Ghostwriter is a project that transforms the reMarkable 2 tablet into an interface for interacting with large language models (LLMs). It leverages the tablet's natural handwriting capabilities to send handwritten prompts to an LLM and displays the generated text response directly on the e-ink screen. Essentially, it allows users to write naturally and receive LLM-generated text, all within the distraction-free environment of the reMarkable 2. The project is open-source and allows for customization, including choosing the LLM and adjusting various settings.
The GitHub repository titled "Ghostwriter" introduces a novel approach to interacting with large language models (LLMs) like Vision-LLMs, specifically Google's Gemini, by leveraging the reMarkable2 tablet as a primary input and output device. This project aims to create a more natural and intuitive writing experience by combining the tactile feel of handwriting on the reMarkable2 with the generative capabilities of advanced LLMs.
The system functions by capturing handwritten text and simple drawings created on the reMarkable2. This input data is then transmitted to a server, where it is interpreted and subsequently fed as prompts to a Vision-LLM. The LLM processes these prompts, generating responses based on the provided handwritten input, effectively using the visual information directly. These responses, which can include generated text, code, or even images in response to sketched diagrams, are then returned to the reMarkable2 screen for display. This creates a closed loop where the user writes or draws on the tablet, the LLM interprets and responds, and the response is displayed back on the reMarkable2, facilitating a dynamic and interactive exchange with the LLM.
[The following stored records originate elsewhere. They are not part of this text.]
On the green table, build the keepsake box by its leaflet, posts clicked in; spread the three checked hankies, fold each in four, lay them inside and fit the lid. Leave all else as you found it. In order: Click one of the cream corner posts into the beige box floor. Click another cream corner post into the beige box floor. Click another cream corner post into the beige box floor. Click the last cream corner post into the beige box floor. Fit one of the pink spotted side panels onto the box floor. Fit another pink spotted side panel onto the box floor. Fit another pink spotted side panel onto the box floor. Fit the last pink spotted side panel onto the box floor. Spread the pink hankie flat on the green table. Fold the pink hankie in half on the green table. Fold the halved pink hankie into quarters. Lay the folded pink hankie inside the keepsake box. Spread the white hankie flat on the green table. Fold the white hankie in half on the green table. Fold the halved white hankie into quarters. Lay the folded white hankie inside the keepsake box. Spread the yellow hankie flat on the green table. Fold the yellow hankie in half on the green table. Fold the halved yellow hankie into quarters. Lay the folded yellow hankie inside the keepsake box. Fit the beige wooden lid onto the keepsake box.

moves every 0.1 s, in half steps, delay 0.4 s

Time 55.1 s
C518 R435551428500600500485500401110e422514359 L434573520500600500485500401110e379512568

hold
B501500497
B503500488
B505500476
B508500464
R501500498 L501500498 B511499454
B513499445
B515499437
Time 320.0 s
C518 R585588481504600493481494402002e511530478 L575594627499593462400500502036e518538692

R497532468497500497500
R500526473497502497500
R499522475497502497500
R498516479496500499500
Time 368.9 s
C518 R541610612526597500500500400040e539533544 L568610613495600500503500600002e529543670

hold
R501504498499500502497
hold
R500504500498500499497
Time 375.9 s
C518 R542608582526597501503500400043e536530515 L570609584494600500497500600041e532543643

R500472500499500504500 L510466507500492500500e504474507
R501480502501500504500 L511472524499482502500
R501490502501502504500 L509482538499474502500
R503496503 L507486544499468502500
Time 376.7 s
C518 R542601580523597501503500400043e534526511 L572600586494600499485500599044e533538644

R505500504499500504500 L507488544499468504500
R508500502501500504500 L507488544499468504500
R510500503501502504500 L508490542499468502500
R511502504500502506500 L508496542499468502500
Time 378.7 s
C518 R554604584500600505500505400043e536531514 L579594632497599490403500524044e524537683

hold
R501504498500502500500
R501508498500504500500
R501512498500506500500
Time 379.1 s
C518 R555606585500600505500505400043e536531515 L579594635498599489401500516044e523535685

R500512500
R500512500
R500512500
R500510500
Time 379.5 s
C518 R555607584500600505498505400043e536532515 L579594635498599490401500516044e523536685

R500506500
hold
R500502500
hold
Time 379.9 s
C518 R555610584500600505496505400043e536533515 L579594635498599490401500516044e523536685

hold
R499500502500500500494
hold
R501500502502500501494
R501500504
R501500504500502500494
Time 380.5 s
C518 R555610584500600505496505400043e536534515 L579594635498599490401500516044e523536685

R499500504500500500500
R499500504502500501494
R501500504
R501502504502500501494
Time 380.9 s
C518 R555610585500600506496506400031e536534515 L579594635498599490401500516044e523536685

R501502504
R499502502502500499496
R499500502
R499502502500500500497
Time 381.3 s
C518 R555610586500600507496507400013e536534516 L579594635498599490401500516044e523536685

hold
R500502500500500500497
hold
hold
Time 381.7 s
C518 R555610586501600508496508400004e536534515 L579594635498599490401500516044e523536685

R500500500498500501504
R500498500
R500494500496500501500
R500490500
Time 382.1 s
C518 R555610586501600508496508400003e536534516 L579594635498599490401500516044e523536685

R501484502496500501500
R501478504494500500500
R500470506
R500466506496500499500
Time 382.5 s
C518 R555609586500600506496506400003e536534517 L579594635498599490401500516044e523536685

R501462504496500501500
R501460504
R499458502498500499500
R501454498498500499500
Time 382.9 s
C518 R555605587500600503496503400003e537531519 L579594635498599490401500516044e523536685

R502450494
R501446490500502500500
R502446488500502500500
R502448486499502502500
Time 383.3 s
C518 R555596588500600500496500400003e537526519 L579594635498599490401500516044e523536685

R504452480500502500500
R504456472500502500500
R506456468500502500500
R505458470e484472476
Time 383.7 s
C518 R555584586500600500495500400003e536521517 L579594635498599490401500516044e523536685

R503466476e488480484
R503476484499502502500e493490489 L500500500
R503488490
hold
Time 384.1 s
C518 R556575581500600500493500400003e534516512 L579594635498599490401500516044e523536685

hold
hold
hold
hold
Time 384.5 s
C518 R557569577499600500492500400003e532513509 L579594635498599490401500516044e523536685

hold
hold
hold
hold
Ghostwriter employs a multi-stage process to achieve this functionality. Initially, it utilizes the rm2fb
utility to establish a framebuffer connection with the reMarkable2, allowing real-time access to the screen content. Changes in the framebuffer are monitored to detect new handwritten input. This new input is then extracted, processed for clarity and legibility, and converted into a format suitable for the Vision-LLM. The processed input is then sent as a prompt to the LLM via an API call. The LLM’s generated output is subsequently received by the server and formatted appropriately for display on the reMarkable2. Finally, the formatted response is transmitted back to the tablet, updating the display and presenting the LLM's output to the user. This entire cycle repeats, allowing for continuous interaction and a seamless back-and-forth between user input and LLM generation, all mediated through the reMarkable2 interface. The aim is to provide a more fluid and engaging experience than traditional keyboard-and-mouse interaction with LLMs, mimicking the intuitive nature of working with pen and paper while harnessing the power of advanced AI models.
Summary of Comments ( 70 )
https://news.ycombinator.com/item?id=42979986
HN commenters generally expressed excitement about Ghostwriter, particularly its potential for integrating handwritten input with LLMs. Several users pointed out the limitations of existing tablet-based coding solutions and saw Ghostwriter as a promising alternative. Some questioned the practicality of handwriting code extensively, while others emphasized its usefulness for diagrams, note-taking, and mathematical formulas, especially when combined with LLM capabilities. The discussion touched upon the desire for similar functionality with other tablets like the iPad and speculated on potential applications in education and creative fields. A few commenters expressed interest in the open-source nature of the project and its potential for customization.
The Hacker News thread linked (https://news.ycombinator.com/item?id=42979986) discusses the "Ghostwriter" project, which allows users to leverage their reMarkable 2 tablet as an input device for vision-language models (VLMs). The discussion is relatively brief, consisting of only a few comments, and doesn't delve deeply into the project's merits or drawbacks. It doesn't present any highly compelling arguments or particularly insightful perspectives.
One user questions the practical application of the project, wondering if there's a genuine use case beyond its novelty. They ponder what real-world problem this solves and suggest alternative, potentially more efficient methods for interacting with VLMs, like using a phone's camera. This comment reflects a common sentiment towards new technologies, questioning its purpose beyond the initial "cool" factor.
Another commenter expresses a desire to see similar functionality for other e-ink devices, specifically mentioning the Onyx Boox. This suggests a potential interest in the broader application of e-ink tablets as interfaces for AI models and highlights a user base looking for expanded compatibility.
A third comment very briefly mentions using the reMarkable tablet for note-taking while coding, indirectly hinting at a possible use case for Ghostwriter. However, the connection isn't explicitly made, and the commenter doesn't elaborate on how Ghostwriter might fit into that workflow.
Overall, the discussion is limited and primarily focuses on initial reactions and potential future applications rather than a detailed analysis of Ghostwriter itself. It doesn't offer a wealth of compelling insights, mainly expressing curiosity, suggestions for broader compatibility, and a questioning of the project's practical utility.